What Role Does Enterprise Resource Planning Play In Supporting Globalization?

SSON / Shared Services & Outsourcing Network

ERP as an enabler

Companies world-wide are feeling the effects of global competition. Mergers and acquisitions, product line convergence, globalization and commoditization are affecting many industries. North American and European companies have been challenged by the introduction of lower priced products coming into their markets from countries with inexpensive labor, causing the trend in recent years toward Low Cost Country Sourcing (LCCS) in turn, introducing a higher level of complexity into the supply chain. In the meantime, some of these offshore companies, having grasped a foothold in more developed market share, have moved operations to these markets (e.g., the U.S.), yet are still managing to keep costs and prices low.

In order to grow and be profitable, today's companies must find a way to compete in the global economy.

Findings from the Aberdeen Group’s Globalization Strategies: ERP as an Enabler benchmark report show that companies are indeed expanding their business in all areas of the supply chain: Sourcing of raw materials or components takes the lead, with 73% of companies looking outside their borders, while 71% are selling their products and services to international markets. These two aspects represent the beginning and end of the supply chain, and are areas with a relatively low cost of entry. Establishing operating locations in foreign countries, on the other hand, can represent considerable investment both in terms of time and cost; yet 65% of respondents already have a global operating presence.

Due to the introduction of low cost competition, many companies are globalizing in order to exploit low cost sources of material and labor and thereby remain relevant in the market. Others are looking to expand into new markets and opportunities in order to increase market share.

Shared Services as a Globalization Strategy

How are companies dealing with the increased demands of a global supply chain? As operating locations proliferate, so do costs, and control can slip away. Many companies are addressing these issues by employing shared services for their major business operations. Shared services can eliminate redundancy and help to automate and reduce tasks. The centralized control also ensures that operations are consistent across all locations.

Many functions traditionally managed by Enterprise Resource Planning implementations are now being centralized as shared services. Finance functions in particular are most often shared, with 47% of respondents reporting that they use shared services for their accounts payable functions, 40% for accounts receivable, and 36% for planning and budgeting. However, without common infrastructure and centralized data management solutions, each operating location could be maintaining data in disparate applications, and duplicating efforts in order to record the same data into the corporate shared system. This leads to problems with data security and integration. If corporate functions like finance are shared but IT is not, then everybody will have a problem with interoperability.

Not surprisingly, IT operations are most commonly run as a shared service, and also act as the backbone for most successful shared services. Centralized IT functions lead to a common infrastructure and possibly common applications across all operating locations. Decisions are made with a broader view, as opposed to only considering the needs of each individual plant or operational silo.
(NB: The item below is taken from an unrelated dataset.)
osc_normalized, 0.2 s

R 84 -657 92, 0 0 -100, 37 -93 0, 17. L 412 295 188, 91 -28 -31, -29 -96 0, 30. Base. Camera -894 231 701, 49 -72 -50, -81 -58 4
Enabling Shared Services With Standardized ERP

When ERP functions are being shared, an obvious obstacle is the number of disparate implementations that must be integrated. Aberdeen Group’s 2008 ERP in Manufacturing benchmark report found that companies have an average of 2.0 ERP implementations (more for larger companies), often because divisions are allowed to make their own ERP decisions or as a result of mergers and acquisitions. The Globalization Strategies survey found that "best-in-class" companies are 14% more likely than "industry average" and 2.1-times as likely as "laggard" companies to standardize their ERP implementation across the enterprise, a capability which becomes more critical as the number of operational locations grows along with company size. A single ERP package, or a single ERP instance even more so, can simplify the operation of shared services. However, the level of autonomy and heterogeneity between operating locations will impact the extent to which standardization is possible. In these cases, harmonizing charts of accounts, product, customers, and supplier codes will better enable interoperability and consolidated reporting across the enterprise.

About the Author

Cindy Jutras, Vice President & Group Director, Aberdeen Group, has over 30 years of business experience in manufacturing, ERP and supply chain management. She oversees research programs, products and services, as well as client development related to manufacturing for the Aberdeen Group.